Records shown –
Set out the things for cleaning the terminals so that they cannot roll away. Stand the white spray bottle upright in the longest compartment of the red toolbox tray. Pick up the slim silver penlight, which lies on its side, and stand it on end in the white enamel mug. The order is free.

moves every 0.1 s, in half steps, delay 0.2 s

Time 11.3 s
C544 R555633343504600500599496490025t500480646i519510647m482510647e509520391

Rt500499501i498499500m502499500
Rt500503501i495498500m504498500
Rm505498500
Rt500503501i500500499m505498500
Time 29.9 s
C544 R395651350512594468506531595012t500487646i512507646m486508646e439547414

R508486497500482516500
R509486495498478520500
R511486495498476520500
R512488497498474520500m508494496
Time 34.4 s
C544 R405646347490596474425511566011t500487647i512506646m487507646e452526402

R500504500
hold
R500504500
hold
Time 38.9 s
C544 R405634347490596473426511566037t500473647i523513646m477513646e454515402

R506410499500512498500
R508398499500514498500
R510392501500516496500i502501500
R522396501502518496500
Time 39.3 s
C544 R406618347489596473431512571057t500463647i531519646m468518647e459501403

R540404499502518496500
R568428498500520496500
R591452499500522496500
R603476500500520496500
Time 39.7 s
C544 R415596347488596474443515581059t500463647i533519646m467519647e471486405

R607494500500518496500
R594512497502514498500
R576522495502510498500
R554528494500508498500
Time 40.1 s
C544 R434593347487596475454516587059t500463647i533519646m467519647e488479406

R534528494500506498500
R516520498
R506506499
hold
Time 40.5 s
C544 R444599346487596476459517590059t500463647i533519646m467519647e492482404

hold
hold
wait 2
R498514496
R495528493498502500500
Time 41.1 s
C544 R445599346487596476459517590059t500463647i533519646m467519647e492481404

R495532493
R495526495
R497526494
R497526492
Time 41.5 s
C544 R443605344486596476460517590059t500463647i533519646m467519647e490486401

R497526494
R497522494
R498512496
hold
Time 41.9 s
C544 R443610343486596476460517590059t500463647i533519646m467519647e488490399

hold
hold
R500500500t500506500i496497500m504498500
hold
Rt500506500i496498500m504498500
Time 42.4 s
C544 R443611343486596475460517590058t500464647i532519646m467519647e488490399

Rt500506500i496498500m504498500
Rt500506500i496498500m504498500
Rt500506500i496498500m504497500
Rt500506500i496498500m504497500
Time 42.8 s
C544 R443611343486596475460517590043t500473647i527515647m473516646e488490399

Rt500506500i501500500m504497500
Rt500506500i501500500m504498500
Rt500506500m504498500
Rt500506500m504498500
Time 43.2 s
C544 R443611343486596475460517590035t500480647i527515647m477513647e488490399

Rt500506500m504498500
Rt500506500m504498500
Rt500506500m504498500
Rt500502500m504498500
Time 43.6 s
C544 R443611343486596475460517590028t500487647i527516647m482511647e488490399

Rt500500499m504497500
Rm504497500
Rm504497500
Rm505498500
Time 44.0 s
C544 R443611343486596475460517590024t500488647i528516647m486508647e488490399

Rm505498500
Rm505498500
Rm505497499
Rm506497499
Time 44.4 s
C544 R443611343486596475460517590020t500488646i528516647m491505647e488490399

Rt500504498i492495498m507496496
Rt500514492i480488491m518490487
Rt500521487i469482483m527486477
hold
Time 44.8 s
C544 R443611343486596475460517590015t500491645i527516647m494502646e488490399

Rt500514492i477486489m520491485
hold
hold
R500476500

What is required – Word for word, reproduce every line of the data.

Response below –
Set out the things for cleaning the terminals so that they cannot roll away. Stand the white spray bottle upright in the longest compartment of the red toolbox tray. Pick up the slim silver penlight, which lies on its side, and stand it on end in the white enamel mug. The order is free.

moves every 0.1 s, in half steps, delay 0.2 s

Time 11.3 s
C544 R555633343504600500599496490025t500480646i519510647m482510647e509520391

Rt500499501i498499500m502499500
Rt500503501i495498500m504498500
Rm505498500
Rt500503501i500500499m505498500
Time 29.9 s
C544 R395651350512594468506531595012t500487646i512507646m486508646e439547414

R508486497500482516500
R509486495498478520500
R511486495498476520500
R512488497498474520500m508494496
Time 34.4 s
C544 R405646347490596474425511566011t500487647i512506646m487507646e452526402

R500504500
hold
R500504500
hold
Time 38.9 s
C544 R405634347490596473426511566037t500473647i523513646m477513646e454515402

R506410499500512498500
R508398499500514498500
R510392501500516496500i502501500
R522396501502518496500
Time 39.3 s
C544 R406618347489596473431512571057t500463647i531519646m468518647e459501403

R540404499502518496500
R568428498500520496500
R591452499500522496500
R603476500500520496500
Time 39.7 s
C544 R415596347488596474443515581059t500463647i533519646m467519647e471486405

R607494500500518496500
R594512497502514498500
R576522495502510498500
R554528494500508498500
Time 40.1 s
C544 R434593347487596475454516587059t500463647i533519646m467519647e488479406

R534528494500506498500
R516520498
R506506499
hold
Time 40.5 s
C544 R444599346487596476459517590059t500463647i533519646m467519647e492482404

hold
hold
wait 2
R498514496
R495528493498502500500
Time 41.1 s
C544 R445599346487596476459517590059t500463647i533519646m467519647e492481404

R495532493
R495526495
R497526494
R497526492
Time 41.5 s
C544 R443605344486596476460517590059t500463647i533519646m467519647e490486401

R497526494
R497522494
R498512496
hold
Time 41.9 s
C544 R443610343486596476460517590059t500463647i533519646m467519647e488490399

hold
hold
R500500500t500506500i496497500m504498500
hold
Rt500506500i496498500m504498500
Time 42.4 s
C544 R443611343486596475460517590058t500464647i532519646m467519647e488490399

Rt500506500i496498500m504498500
Rt500506500i496498500m504498500
Rt500506500i496498500m504497500
Rt500506500i496498500m504497500
Time 42.8 s
C544 R443611343486596475460517590043t500473647i527515647m473516646e488490399

Rt500506500i501500500m504497500
Rt500506500i501500500m504498500
Rt500506500m504498500
Rt500506500m504498500
Time 43.2 s
C544 R443611343486596475460517590035t500480647i527515647m477513647e488490399

Rt500506500m504498500
Rt500506500m504498500
Rt500506500m504498500
Rt500502500m504498500
Time 43.6 s
C544 R443611343486596475460517590028t500487647i527516647m482511647e488490399

Rt500500499m504497500
Rm504497500
Rm504497500
Rm505498500
Time 44.0 s
C544 R443611343486596475460517590024t500488647i528516647m486508647e488490399

Rm505498500
Rm505498500
Rm505497499
Rm506497499
Time 44.4 s
C544 R443611343486596475460517590020t500488646i528516647m491505647e488490399

Rt500504498i492495498m507496496
Rt500514492i480488491m518490487
Rt500521487i469482483m527486477
hold
Time 44.8 s
C544 R443611343486596475460517590015t500491645i527516647m494502646e488490399

Rt500514492i477486489m520491485
hold
hold
R500476500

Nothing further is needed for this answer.